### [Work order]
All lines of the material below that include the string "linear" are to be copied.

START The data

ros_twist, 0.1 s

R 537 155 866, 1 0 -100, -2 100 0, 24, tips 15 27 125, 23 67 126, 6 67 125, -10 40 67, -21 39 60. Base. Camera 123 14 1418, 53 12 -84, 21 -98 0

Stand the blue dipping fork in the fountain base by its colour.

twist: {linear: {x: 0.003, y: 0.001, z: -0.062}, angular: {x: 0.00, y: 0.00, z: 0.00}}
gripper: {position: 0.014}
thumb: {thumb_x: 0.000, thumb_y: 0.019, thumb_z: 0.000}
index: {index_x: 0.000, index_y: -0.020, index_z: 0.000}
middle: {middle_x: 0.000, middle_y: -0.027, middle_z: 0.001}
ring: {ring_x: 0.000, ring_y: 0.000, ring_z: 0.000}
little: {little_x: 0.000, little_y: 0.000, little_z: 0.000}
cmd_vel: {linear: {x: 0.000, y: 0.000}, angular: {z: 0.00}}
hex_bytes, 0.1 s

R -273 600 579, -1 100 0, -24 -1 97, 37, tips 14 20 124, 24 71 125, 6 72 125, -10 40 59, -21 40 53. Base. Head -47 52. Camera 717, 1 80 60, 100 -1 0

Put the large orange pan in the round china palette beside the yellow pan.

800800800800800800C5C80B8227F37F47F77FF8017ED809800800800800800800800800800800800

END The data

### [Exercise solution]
twist: {linear: {x: 0.003, y: 0.001, z: -0.062}, angular: {x: 0.00, y: 0.00, z: 0.00}}
cmd_vel: {linear: {x: 0.000, y: 0.000}, angular: {z: 0.00}}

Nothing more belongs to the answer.